Фигаро с достоинством кланяется Паисиелло, обегает отдыхающих, предлагая им побриться, и, наконец, исчезает.
ЯВЛЕНИЕ ВТОРОЕ
Входит Чимарозо и раскланивается с публикой. Он подходит к столику Паисиелло и отвешивает галантный поклон.
Чимарозо: Буоно джорно, маэстро Паисиелло.
Паисиелло: А, это вы, милый юноша! Буоно джорно.
Чимарозо: Вчера я был в королевском театре Сан-Карло и затем всю ночь не мог заснуть, захваченный вашей чудесной музыкой, маэстро Паисиелло.
Паисиелло: Вот как? Вы мне излишне льстите. Присаживайтесь, маэстро Чимарозо. Сделайте одолжение и составьте мне компанию. Готов побиться об заклад, что вы не завтракали.
Чимарозо: Признаться, вы, маэстро, правы.
Паисиелло: Когда-то я тоже был начинающим музыкантом.

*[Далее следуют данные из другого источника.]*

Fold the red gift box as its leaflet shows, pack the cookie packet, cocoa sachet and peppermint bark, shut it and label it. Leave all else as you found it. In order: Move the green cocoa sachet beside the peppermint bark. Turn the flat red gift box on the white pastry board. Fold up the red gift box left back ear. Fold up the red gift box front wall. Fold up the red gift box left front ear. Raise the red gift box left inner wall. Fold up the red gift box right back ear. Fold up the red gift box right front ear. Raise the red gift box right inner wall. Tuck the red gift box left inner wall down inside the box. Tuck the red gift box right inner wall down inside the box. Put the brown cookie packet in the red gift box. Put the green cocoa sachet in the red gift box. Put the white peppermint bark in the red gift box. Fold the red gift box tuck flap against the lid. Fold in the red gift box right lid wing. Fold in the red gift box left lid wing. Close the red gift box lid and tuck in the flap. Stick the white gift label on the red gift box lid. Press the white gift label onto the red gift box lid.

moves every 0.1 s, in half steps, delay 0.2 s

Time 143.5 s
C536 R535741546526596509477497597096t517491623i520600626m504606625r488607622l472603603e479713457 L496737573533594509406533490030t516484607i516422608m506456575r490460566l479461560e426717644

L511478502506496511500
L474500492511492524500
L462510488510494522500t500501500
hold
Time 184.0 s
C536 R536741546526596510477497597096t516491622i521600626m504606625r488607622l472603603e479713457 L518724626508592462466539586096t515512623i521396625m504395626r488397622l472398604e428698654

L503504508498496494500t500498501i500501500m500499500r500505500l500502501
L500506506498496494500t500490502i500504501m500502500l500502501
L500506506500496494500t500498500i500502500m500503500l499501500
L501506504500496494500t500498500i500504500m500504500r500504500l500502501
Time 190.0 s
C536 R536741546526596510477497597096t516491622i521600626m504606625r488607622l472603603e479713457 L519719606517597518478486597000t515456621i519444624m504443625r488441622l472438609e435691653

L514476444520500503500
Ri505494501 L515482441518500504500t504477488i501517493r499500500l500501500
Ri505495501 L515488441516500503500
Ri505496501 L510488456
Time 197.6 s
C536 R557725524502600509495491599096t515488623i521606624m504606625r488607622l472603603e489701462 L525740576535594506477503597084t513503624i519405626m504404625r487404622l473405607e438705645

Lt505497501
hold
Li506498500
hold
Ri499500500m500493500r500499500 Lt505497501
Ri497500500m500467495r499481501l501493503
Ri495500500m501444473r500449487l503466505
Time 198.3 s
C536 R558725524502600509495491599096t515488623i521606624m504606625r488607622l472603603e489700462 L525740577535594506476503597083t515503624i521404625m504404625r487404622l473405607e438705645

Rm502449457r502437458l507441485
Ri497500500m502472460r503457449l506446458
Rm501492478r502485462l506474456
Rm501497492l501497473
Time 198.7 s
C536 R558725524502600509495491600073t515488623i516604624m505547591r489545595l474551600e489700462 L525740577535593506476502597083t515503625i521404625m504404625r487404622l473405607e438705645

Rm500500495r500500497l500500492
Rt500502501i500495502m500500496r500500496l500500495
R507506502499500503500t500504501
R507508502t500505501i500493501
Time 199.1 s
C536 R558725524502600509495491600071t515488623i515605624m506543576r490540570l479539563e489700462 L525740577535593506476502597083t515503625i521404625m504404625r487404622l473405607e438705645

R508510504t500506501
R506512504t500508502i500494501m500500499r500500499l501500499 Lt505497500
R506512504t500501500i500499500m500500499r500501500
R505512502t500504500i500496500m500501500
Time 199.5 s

Не стесняйтесь, присаживайтесь и смело расправьтесь с этим гастрономическим этюдом. Ведь лучше умереть сытым, чем голодным.
Чимарозо скромно садится и быстро утоляет первый голод. Затем он восхищённо-почтительно внимает старшему коллеге. Временами к столику подбегают цветочницы и бросают им цветы.
Чимарозо: Так вот какую пищу вкушают великие композиторы. Вдохновляюще. Ваш повар, маэстро, истинный виртуоз.
Паисиелло: Осмелюсь дать вам совет, мой юный друг. Когда-то я начинал с написания религиозной музыки, дававшей удовлетворение и спасение моей душе. Что касается желудка, то для насыщения его я писал сонаты и посвящал их благородным и имущим отцам семейств, чьих супруг и дочерей я имел честь обучать основам музицирования. И лишь случай, позволивший мне написать первую оперу…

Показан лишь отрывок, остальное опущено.